E’ curioso sapere che fino ad una decina di anni fa i metodi di analisi e profilazione degli elettori erano in parte di strutturati ed organizzati, benchè primordiali se li osserviamo con gli strumenti potenzialmente a disposizione oggi.

Nel 2012, anno della rielezione di Obama, uno degli sforzi principali fu la creazione di uno strumento denominato Narvalo. Di fatto si è trattato di una base dati provenienti da archivi di vario genere che una volta combinati hanno permesso alle migliaia di volontari democratici in giro per gli Stati Uniti attraverso una app telefonica di guidarli da porta a porta in un modo efficiente, concentrando lo sforzo con maggiore propensione al voto. A questo progetto di integrazione hanno lavorato esperti di Twitter, Google, Facebook, e così via, ed il data base Narvalo è riuscito a raggiungere una dimensione di 50 terabyte.

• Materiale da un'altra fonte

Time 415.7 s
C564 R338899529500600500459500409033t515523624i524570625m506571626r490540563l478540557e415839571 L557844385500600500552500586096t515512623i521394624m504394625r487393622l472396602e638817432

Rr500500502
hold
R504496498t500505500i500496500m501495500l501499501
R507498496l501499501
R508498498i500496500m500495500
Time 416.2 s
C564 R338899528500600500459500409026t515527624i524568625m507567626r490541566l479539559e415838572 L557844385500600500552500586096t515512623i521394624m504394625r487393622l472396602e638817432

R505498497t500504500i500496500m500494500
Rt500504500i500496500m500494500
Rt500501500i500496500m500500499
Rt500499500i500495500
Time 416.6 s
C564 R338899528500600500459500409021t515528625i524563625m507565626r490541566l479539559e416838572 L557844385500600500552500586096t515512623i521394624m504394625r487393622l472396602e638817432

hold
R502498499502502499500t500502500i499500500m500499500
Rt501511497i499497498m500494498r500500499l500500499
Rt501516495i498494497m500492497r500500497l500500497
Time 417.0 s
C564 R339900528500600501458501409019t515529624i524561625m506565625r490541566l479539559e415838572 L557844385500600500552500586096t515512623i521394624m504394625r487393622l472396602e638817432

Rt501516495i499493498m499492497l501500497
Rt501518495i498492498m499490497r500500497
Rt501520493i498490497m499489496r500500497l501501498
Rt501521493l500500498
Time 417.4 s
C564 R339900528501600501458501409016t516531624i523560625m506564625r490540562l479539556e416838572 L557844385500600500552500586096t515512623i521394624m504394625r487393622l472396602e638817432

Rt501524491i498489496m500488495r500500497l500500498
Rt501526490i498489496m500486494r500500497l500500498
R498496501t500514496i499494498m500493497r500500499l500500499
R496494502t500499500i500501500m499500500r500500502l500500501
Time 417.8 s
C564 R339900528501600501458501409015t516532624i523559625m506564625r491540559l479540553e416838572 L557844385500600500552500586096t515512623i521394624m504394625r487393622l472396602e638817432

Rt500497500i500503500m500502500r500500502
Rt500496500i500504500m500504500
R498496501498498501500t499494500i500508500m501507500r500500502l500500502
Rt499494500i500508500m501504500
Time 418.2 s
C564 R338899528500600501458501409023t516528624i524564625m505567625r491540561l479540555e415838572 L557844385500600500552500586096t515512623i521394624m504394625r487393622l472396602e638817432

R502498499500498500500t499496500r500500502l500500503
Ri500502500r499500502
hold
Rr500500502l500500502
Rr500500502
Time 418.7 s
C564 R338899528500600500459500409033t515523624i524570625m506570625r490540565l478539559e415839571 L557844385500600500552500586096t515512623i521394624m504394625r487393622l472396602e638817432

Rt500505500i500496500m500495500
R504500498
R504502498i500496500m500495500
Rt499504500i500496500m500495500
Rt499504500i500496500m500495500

Guardando al passato ed al presente non ci resta che prendere atto di questo percorso ormai segnato e con il quale avremo a che fare nei prossimi anni. Colossi come Facebook e Google sono in grado di orientare il voto. Soprattutto quello degli indecisi o degli elettori per così dire giovani ed inesperti . Un social network permette di diffondere con maggiore facilità messaggi semplici, diretti e roboanti, diventa facile pensare che il populismo possa avere terreno fertile. Si tratta di trovare qualche antidoto a questo potenziale e pericoloso condizionamento per rendere la partita politica più imparziale possibile, chissà, magari rendendo nazionalizzati i grandi aggregatori di dati. Di certo big data sono cresciuti in maniera esponenziale nell’ultimo decennio, tanto che si stimava che nel solo 2012 fossero stati immagazzinati più dati che nei 5 mila anni precedenti. E il volume cresce del 90% ogni due anni. Il tema di chi amministra questa massa di informazioni è fondamentale per il futuro.